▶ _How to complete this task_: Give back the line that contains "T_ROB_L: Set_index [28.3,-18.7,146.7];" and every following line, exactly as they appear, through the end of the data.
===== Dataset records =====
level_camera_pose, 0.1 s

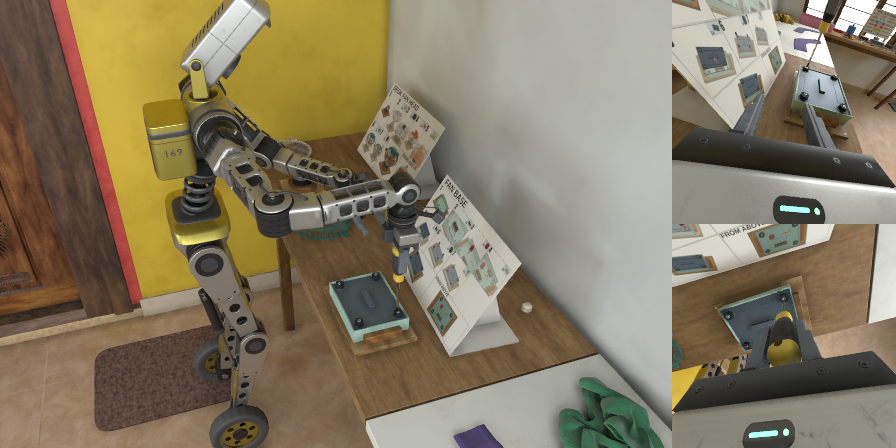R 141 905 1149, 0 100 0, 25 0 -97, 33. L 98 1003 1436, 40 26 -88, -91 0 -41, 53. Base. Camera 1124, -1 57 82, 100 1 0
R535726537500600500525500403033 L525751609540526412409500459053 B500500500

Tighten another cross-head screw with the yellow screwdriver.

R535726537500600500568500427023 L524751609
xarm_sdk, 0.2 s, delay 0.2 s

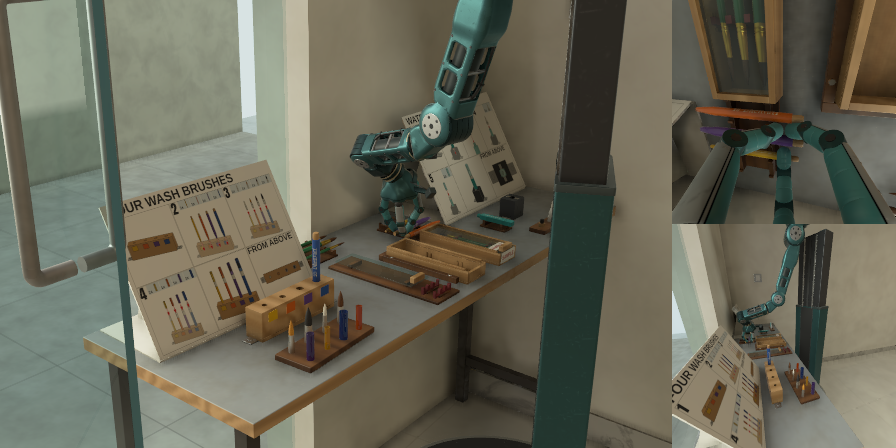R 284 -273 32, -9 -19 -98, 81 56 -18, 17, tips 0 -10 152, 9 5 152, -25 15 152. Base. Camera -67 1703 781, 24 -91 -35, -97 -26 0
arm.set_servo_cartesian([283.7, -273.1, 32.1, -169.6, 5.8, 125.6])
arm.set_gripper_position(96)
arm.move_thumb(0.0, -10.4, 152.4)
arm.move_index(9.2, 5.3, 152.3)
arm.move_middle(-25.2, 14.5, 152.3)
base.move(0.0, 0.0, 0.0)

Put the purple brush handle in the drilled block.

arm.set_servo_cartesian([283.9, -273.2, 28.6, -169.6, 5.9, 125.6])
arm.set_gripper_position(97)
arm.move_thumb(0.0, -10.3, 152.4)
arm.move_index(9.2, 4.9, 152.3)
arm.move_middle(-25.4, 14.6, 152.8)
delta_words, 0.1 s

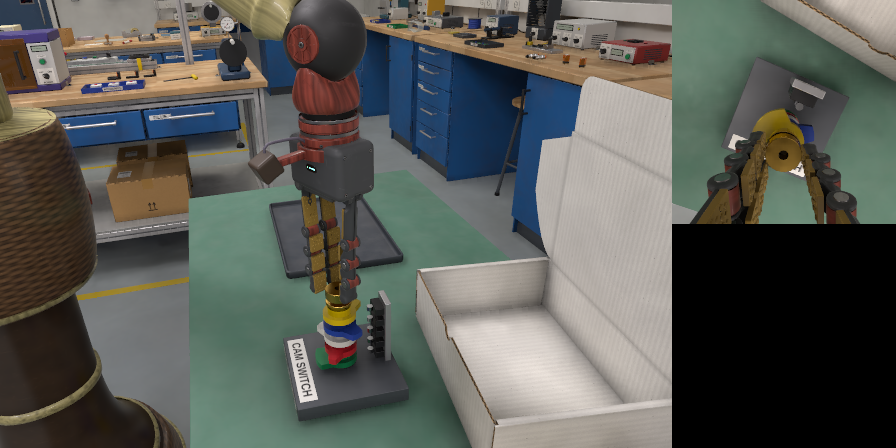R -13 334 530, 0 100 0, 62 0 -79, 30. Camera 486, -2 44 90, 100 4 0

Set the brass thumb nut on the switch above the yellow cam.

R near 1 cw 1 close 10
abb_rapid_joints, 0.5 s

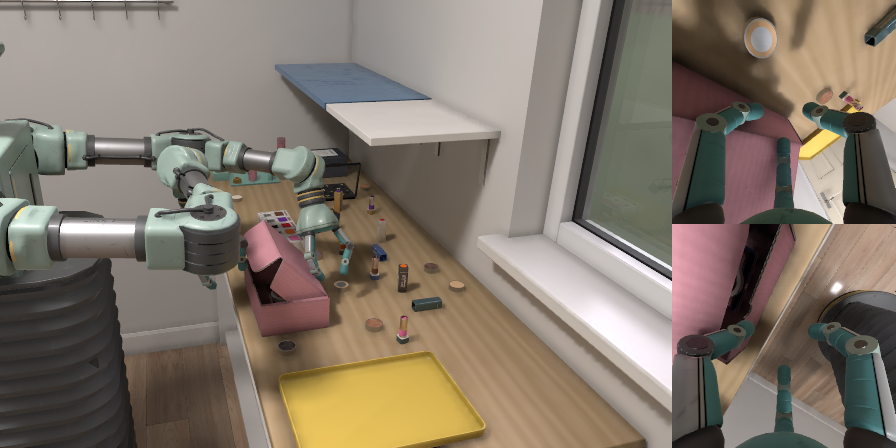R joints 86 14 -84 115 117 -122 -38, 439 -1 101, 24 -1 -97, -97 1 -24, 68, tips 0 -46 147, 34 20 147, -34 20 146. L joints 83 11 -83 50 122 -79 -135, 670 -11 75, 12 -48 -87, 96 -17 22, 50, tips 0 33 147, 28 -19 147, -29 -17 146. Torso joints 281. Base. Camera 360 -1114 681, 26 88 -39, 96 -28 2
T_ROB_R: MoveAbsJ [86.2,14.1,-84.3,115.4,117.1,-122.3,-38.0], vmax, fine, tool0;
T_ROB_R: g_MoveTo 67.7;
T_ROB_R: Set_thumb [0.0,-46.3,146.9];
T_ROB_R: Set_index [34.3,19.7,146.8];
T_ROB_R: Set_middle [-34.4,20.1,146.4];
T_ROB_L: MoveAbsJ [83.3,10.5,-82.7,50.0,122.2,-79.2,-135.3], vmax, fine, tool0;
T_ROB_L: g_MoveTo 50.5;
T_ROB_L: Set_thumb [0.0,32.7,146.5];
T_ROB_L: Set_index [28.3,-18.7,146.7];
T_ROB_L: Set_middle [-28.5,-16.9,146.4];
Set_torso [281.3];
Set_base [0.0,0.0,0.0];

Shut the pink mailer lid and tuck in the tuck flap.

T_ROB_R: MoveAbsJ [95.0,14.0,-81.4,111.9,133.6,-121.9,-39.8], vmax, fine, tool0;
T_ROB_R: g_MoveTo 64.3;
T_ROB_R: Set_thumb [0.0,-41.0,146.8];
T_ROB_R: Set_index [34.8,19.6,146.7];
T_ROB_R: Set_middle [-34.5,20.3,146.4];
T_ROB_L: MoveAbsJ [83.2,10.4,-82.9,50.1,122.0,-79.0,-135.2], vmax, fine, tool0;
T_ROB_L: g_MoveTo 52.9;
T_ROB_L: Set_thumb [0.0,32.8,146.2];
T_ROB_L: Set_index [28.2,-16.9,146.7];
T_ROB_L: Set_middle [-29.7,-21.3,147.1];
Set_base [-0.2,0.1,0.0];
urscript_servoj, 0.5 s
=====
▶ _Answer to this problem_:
T_ROB_L: Set_index [28.3,-18.7,146.7];
T_ROB_L: Set_middle [-28.5,-16.9,146.4];
Set_torso [281.3];
Set_base [0.0,0.0,0.0];

Shut the pink mailer lid and tuck in the tuck flap.

T_ROB_R: MoveAbsJ [95.0,14.0,-81.4,111.9,133.6,-121.9,-39.8], vmax, fine, tool0;
T_ROB_R: g_MoveTo 64.3;
T_ROB_R: Set_thumb [0.0,-41.0,146.8];
T_ROB_R: Set_index [34.8,19.6,146.7];
T_ROB_R: Set_middle [-34.5,20.3,146.4];
T_ROB_L: MoveAbsJ [83.2,10.4,-82.9,50.1,122.0,-79.0,-135.2], vmax, fine, tool0;
T_ROB_L: g_MoveTo 52.9;
T_ROB_L: Set_thumb [0.0,32.8,146.2];
T_ROB_L: Set_index [28.2,-16.9,146.7];
T_ROB_L: Set_middle [-29.7,-21.3,147.1];
Set_base [-0.2,0.1,0.0];
urscript_servoj, 0.5 s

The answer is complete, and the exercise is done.